Eksperimen celah ganda dan efek fotolistrik menunjukkan cahaya bisa berperilaku sebagai partikel. Louis de Broglie membalik gagasan ini secara berani: jika gelombang bisa jadi partikel, maka partikel pun harus bisa jadi gelombang. Ia mengusulkan setiap benda bergerak punya panjang gelombang — dan ternyata benar, dibuktikan lewat difraksi elektron.
🔄 Dualisme untuk semua
Bukan hanya cahaya — elektron, proton, atom, bahkan molekul besar semuanya punya sifat gelombang. Materi dan gelombang adalah dua sisi dari hal yang sama.
📏 Kenapa kita tak melihatnya?
Karena λ = h/p, dan h sangat kecil (6,6×10⁻³⁴). Untuk benda sehari-hari (massa besar), λ jadi tak terbayang kecilnya — jauh lebih kecil dari atom — sehingga sifat gelombangnya mustahil diamati.
λ = h / p = h / (m·v)
Panjang gelombang berbanding terbalik dengan momentum. Elektron lambat punya λ seukuran atom (bisa didifraksi kristal), sedangkan bola tenis punya λ ~10⁻³⁴ m (tak terdeteksi selamanya).

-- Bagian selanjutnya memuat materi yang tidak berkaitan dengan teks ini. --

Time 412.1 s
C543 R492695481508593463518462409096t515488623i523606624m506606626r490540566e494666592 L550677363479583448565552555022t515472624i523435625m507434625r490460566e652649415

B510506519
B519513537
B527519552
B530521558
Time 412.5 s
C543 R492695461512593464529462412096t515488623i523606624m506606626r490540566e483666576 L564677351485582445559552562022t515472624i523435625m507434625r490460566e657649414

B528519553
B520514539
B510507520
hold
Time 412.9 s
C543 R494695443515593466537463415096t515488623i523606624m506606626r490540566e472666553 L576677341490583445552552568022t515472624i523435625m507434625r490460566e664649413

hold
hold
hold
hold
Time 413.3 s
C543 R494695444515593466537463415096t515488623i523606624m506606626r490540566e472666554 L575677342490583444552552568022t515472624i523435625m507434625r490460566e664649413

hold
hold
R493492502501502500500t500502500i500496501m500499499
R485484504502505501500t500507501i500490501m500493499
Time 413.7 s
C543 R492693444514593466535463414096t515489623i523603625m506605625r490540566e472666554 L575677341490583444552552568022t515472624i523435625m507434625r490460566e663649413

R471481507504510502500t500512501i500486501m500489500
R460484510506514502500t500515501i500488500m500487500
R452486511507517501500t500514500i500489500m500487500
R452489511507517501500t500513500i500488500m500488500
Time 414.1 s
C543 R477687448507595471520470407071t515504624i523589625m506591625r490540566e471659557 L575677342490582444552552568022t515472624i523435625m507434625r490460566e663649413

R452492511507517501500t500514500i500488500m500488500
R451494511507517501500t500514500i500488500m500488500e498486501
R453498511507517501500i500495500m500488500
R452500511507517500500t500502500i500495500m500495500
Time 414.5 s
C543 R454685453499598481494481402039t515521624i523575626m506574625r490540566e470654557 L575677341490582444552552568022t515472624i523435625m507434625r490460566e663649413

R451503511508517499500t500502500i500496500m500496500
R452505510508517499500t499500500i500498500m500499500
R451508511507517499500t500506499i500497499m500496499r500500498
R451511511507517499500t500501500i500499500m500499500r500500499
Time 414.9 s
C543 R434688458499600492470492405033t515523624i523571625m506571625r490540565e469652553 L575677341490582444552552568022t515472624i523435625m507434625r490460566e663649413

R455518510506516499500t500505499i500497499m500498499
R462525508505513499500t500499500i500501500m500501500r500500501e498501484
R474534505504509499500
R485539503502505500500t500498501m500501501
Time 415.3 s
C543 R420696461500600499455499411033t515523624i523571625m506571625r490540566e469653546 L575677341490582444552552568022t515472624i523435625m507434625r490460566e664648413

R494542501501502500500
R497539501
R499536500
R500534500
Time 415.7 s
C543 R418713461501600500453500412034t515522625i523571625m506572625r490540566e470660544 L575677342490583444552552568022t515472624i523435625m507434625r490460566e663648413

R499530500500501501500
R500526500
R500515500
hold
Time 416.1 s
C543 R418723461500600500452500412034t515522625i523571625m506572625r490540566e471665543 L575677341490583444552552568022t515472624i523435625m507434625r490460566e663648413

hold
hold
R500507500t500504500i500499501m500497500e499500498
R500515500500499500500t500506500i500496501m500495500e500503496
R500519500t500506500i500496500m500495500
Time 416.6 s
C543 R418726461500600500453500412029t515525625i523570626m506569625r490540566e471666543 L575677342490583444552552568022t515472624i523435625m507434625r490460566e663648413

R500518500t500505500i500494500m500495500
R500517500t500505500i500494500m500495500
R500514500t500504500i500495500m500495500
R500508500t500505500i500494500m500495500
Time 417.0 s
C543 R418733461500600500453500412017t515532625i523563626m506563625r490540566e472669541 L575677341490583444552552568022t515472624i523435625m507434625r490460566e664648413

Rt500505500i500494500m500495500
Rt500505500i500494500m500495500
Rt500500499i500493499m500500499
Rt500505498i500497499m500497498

💡Bayangkan begini: bayangkan riak di kolam. Riak besar (λ panjang) mudah terlihat dan membelok di sekitar batu. Tapi jika riaknya jauh lebih kecil dari batu, ia seolah menabrak lurus seperti partikel. Benda berat = riak supermini yang tak pernah terlihat membelok; elektron = riak yang cukup besar untuk menunjukkan sifat gelombangnya.
🔬 Bukti: difraksi elektron
Pada 1927, Davisson & Germer menembakkan elektron ke kristal dan melihat pola difraksi — persis seperti gelombang. Inilah bukti langsung gelombang materi, dan dasar kerja mikroskop elektron yang bisa melihat objek jauh lebih kecil dari mikroskop cahaya.
🌍Di Dunia Nyata: Karena λ elektron jauh lebih kecil dari cahaya tampak, mikroskop elektron bisa memperbesar hingga jutaan kali — memetakan virus, atom, dan struktur sel. Sifat gelombang materi juga dimanfaatkan dalam difraksi neutron untuk mempelajari struktur bahan.